In this example, we will be using Python's native csv module to read and write CSV files. The csv module offers the following functions to read/write files:

  • Reading
    • csv.reader
    • csv.DictReader
  • Writing
    • csv.writer
    • csv.DictWriter

If you are interested in different ways of reading CSV files from GitLab, especially using the python-gitlab package, I tried to illustrate them here

csv.reader
In [1]:
import csv, requests
from io import StringIO

url = "https://gitlab.com/datasets_a/mpg-data/-/raw/master/mpg.csv"
# Reading URL data
s = requests.get(url).content
# Decoding and formatting
csvdata = list(csv.reader(StringIO(s.decode('utf-8'))))
# Printing the first 5 rows
for row in csvdata[:5]:
    print(row)
['', 'manufacturer', 'model', 'displ', 'year', 'cyl', 'trans', 'drv', 'cty', 'hwy', 'fl', 'class']
['1', 'audi', 'a4', '1.8', '1999', '4', 'auto(l5)', 'f', '18', '29', 'p', 'compact']
['2', 'audi', 'a4', '1.8', '1999', '4', 'manual(m5)', 'f', '21', '29', 'p', 'compact']
['3', 'audi', 'a4', '2', '2008', '4', 'manual(m6)', 'f', '20', '31', 'p', 'compact']
['4', 'audi', 'a4', '2', '2008', '4', 'auto(av)', 'f', '21', '30', 'p', 'compact']
csv.DictReader

The data can also be read into a Python dictionary format using the csv.DictReader function.

In [2]:
dictdata = list(csv.DictReader(StringIO(s.decode('utf-8'))))
# Printing the first 2 rows
dictdata[:2]
Out[2]:
[{'': '1',
  'manufacturer': 'audi',
  'model': 'a4',
  'displ': '1.8',
  'year': '1999',
  'cyl': '4',
  'trans': 'auto(l5)',
  'drv': 'f',
  'cty': '18',
  'hwy': '29',
  'fl': 'p',
  'class': 'compact'},
 {'': '2',
  'manufacturer': 'audi',
  'model': 'a4',
  'displ': '1.8',
  'year': '1999',
  'cyl': '4',
  'trans': 'manual(m5)',
  'drv': 'f',
  'cty': '21',
  'hwy': '29',
  'fl': 'p',
  'class': 'compact'}]

[^top]

Writing a CSV file

csv.writer
In [3]:
filepath='../../files/py/007/mpg.csv'
In [4]:
with open(filepath,'w',newline='') as f:
    # Creating a csv writer object
    fwriter=csv.writer(f)
    # writing data
    fwriter.writerows(csvdata)


Screenshot of the output file:

output


In case, the fields and records are not available on one place, they can be written seperately.

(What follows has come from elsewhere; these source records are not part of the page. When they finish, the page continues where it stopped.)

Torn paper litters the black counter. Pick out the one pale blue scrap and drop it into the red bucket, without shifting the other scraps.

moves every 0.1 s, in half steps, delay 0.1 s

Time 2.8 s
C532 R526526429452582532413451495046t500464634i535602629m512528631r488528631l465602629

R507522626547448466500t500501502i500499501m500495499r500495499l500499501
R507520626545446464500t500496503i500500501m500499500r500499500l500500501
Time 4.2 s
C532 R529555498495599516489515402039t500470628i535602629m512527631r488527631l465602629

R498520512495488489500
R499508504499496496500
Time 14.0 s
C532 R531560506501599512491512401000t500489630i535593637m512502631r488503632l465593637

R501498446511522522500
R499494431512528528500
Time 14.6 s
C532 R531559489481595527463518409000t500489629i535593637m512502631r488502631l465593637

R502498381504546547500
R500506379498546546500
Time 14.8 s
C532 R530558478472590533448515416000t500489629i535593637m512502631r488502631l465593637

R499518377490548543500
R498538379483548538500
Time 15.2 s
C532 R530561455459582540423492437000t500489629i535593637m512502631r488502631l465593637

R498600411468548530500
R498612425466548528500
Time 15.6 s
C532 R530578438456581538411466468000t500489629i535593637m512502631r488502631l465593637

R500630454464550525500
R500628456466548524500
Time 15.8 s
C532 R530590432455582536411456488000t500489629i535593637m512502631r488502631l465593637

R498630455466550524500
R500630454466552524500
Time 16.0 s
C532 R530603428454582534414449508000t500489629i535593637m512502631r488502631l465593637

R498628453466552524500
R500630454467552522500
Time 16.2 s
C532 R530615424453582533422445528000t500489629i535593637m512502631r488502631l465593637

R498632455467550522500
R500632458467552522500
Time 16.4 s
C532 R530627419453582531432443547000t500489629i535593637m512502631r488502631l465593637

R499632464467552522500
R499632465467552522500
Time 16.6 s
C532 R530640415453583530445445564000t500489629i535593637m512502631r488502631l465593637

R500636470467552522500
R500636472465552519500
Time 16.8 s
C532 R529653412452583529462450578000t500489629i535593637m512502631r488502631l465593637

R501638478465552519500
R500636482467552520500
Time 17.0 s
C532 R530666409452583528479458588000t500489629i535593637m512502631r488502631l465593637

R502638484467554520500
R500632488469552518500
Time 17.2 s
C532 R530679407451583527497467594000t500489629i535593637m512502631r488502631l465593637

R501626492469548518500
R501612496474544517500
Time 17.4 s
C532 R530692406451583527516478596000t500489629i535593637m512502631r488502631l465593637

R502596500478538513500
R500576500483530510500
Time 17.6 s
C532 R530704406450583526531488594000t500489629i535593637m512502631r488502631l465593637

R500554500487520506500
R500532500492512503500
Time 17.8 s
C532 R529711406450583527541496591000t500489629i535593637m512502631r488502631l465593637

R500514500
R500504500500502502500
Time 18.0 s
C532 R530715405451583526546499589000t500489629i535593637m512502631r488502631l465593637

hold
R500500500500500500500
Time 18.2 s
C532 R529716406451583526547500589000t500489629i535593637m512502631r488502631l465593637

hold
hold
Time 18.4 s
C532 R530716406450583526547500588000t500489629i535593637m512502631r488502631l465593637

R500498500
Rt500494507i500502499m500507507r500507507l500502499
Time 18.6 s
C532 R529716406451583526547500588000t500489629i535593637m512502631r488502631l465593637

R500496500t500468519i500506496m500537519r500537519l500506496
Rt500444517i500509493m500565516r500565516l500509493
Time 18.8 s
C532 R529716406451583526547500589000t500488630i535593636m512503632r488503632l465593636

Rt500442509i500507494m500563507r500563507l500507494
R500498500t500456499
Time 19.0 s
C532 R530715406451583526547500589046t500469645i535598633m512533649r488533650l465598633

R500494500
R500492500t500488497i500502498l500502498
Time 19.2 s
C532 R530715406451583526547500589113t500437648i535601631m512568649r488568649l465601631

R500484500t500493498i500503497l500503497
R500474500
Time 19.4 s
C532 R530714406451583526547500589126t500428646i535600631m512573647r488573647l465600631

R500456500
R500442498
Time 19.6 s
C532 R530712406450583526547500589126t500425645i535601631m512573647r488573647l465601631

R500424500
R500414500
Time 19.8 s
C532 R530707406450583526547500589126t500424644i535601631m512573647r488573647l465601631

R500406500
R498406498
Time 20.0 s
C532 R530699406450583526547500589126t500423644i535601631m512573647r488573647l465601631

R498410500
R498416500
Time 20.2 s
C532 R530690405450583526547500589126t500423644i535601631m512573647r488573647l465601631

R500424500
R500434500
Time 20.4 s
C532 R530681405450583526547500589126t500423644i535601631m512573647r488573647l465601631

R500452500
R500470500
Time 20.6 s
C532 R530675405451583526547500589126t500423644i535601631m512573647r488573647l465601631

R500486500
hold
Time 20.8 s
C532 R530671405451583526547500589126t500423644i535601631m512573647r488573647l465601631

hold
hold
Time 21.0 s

Let's seperate the fields and records from csvdata and write them to a file.

In [5]:
fields=csvdata[0] # The first element of the list
print(fields)
['', 'manufacturer', 'model', 'displ', 'year', 'cyl', 'trans', 'drv', 'cty', 'hwy', 'fl', 'class']
In [6]:
records=csvdata[1:] # This is rest of the data
#printing the first 5 records
for record in records[:5]:
    print(record)
['1', 'audi', 'a4', '1.8', '1999', '4', 'auto(l5)', 'f', '18', '29', 'p', 'compact']
['2', 'audi', 'a4', '1.8', '1999', '4', 'manual(m5)', 'f', '21', '29', 'p', 'compact']
['3', 'audi', 'a4', '2', '2008', '4', 'manual(m6)', 'f', '20', '31', 'p', 'compact']
['4', 'audi', 'a4', '2', '2008', '4', 'auto(av)', 'f', '21', '30', 'p', 'compact']
['5', 'audi', 'a4', '2.8', '1999', '6', 'auto(l5)', 'f', '16', '26', 'p', 'compact']
In [7]:
# Writing to a csv file
with open(filepath,'w',newline='') as f:
    # Creating a csv writer object
    fwriter=csv.writer(f)
    # Writing the fields
    fwriter.writerow(fields)
    # writing data (records)
    fwriter.writerows(records)


Screenshot of the output file:

output
csv.DictWriter

csv.DictWriter operates like a regular writer but maps dictionaries onto output rows.

In [8]:
fields=list(dictdata[0].keys())
print(fields)
['', 'manufacturer', 'model', 'displ', 'year', 'cyl', 'trans', 'drv', 'cty', 'hwy', 'fl', 'class']
In [9]:
with open(filepath,'w',newline='') as f:
    # Creating a csv DictWriter object
    fwriter=csv.DictWriter(f,fieldnames=fields)
    # Writing fields
    fwriter.writeheader()
    # writing records
    fwriter.writerows(dictdata)


Screenshot of the output file:

output

[^top]

Basic Data Analysis

In [10]:
import csv 

with open('../../files/py/007/mpg.csv') as csvfile:
    mpg = list(csv.DictReader(csvfile))
    
mpg[:2]
Out[10]:
[{'': '1',
  'manufacturer': 'audi',
  'model': 'a4',
  'displ': '1.8',
  'year': '1999',
  'cyl': '4',
  'trans': 'auto(l5)',
  'drv': 'f',
  'cty': '18',
  'hwy': '29',
  'fl': 'p',
  'class': 'compact'},
 {'': '2',
  'manufacturer': 'audi',
  'model': 'a4',
  'displ': '1.8',
  'year': '1999',
  'cyl': '4',
  'trans': 'manual(m5)',
  'drv': 'f',
  'cty': '21',
  'hwy': '29',
  'fl': 'p',
  'class': 'compact'}]


csv.DictReader has read in each row of our csv file as a dictionary. len shows that our list is comprised of 234 dictionaries.

In [11]:
len(mpg)
Out[11]:
234

*keys* gives us the column names of our csv.
In [12]:
mpg[0].keys()
Out[12]:
dict_keys(['', 'manufacturer', 'model', 'displ', 'year', 'cyl', 'trans', 'drv', 'cty', 'hwy', 'fl', 'class'])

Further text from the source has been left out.